Despite all the problems, AOL also reported today that its fortunes are improving since it launched a controversial flat-rate pricing plan in December. AOL membership is growing at record rates.

It grew by 500,000 in December alone, bringing the total to 8 million customers--leagues ahead of its nearest competitors. The company also said old members are coming back and the so-called churn rate, which measures customer turnover, has declined.

Pittman attributes the usage surge to two factors: people taking advantage of having all the time they want online for $19.95 a month and AOL riding on the coattails of the Internet's popularity. "This is a magic moment for the online world," he said. "We've seen TV viewing drop for the first time in my life."

But AOL's growth has come at a major cost. About a half-dozen AOL members have filed lawsuits against the company this week, claiming they were cheated out of their monthly fees because they couldn't get onto the system. And many who didn't sue have been complaining vociferously. State attorneys general also may investigate the matter.

Members had charged that AOL largely ignored their problems, simply telling them that it's beefing up the system but giving no detailed explanation. They also complained that it can take as much as an hour to reach a customer service representative by phone.

Today the company seemed to take the criticism to heart. The usually press-shy AOL showered the media with press releases and granted interviews with the top brass.

"There's no issue here that's getting higher priority than this," Pittman said.

AOL outlined these solutions:

  • The company increased the amount it will spend to beef up its network from $250 million to $350 million during the next six months. The money won't be earmarked for more modems, something AOL already is doing at a rate of about 30,000 a month through June, bringing the total to 350,000 modems by July. In layman's terms, that means the network will be able to handle 400,000 users at the same time, including those who use another ISP for access. The upgrade also will help AOL with its plan to invite more "bring your own access" members to the network.

  • The company is cutting back on its marketing efforts because it is overwhelmed with subscribers. AOL is in the middle of a $300 million marketing campaign for the fiscal year ending in June. Much of that money is dedicated to prime-time TV commercials. In December, it cut back its direct marketing efforts by half.

  • Clearly reacting to consumer complaints, the online service is adding 600 customer support people to its staff of 4,000. It also is planning to break ground next month on a 180,000-square-foot data center to handle more traffic.

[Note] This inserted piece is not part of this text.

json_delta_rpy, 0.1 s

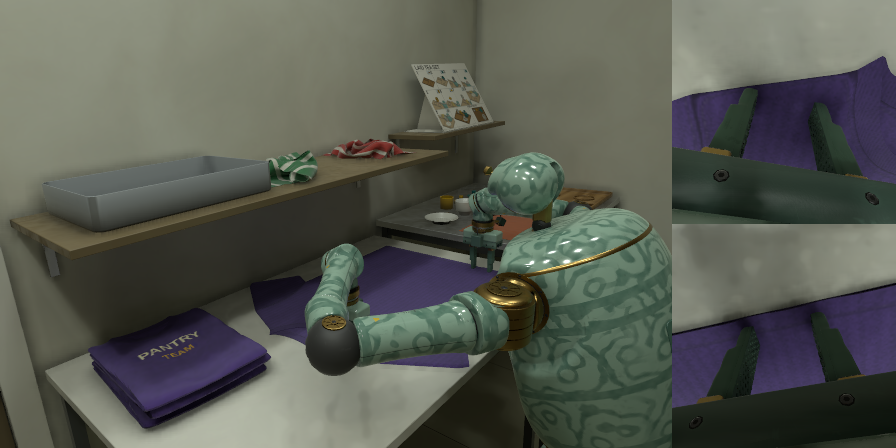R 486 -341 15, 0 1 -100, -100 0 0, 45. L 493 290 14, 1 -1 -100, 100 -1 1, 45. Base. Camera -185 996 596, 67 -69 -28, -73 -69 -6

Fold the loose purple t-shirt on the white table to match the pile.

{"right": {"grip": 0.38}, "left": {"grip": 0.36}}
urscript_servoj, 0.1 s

    Pittman said AOL is making the changes as fast as it can and is comfortable that AOL members will not be abandoning the service in large numbers.

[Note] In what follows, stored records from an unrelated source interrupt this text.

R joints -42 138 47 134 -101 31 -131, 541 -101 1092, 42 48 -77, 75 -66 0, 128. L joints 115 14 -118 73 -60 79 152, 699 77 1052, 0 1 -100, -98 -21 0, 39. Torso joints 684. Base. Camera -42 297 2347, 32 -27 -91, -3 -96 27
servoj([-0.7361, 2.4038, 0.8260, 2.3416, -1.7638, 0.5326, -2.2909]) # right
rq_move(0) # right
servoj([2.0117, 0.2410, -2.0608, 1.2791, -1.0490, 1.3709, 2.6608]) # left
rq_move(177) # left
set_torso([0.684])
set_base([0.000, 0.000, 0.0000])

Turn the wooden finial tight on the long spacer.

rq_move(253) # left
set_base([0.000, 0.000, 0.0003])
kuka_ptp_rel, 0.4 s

    Since its inception, the online service has suffered from problems related to churn: Although it gains new members quickly, historically it has lost them quickly, creating a high (and costly) turnover.

    AOL executives will not release new churn numbers until their earnings are reported next month. But Pittman said the increased usage shows that people are not leaving. In fact, he and Case said many members who had quit the service because of its high hourly rates have recently returned.

    "It probably is a testament to the fact that AOL is unique," Pittman said. "If [consumers] didn't want AOL, they'd go somewhere else."

    Of course, users have said that even those who want to go somewhere else cannot do so. While it's a breeze to sign up on AOL using a computer and a modem, it's impossible to sign off the same way.

    AOL does not accept online sign-offs because it had problems verifying them, David Gang, vice president of product marketing, has told CNET.

    Instead, users have to wait to talk to an operator to cancel an account. Many customers have complained that they have been billed even after signing off.

    Regardless of customer complaints, the market--unpredictable and emotional when it comes to AOL--is apparently responding to the company's strategy. In the same week that it received so much bad publicity, AOL's stock rose. It closed today at 41-3/8, up 3-3/8 from yesterday.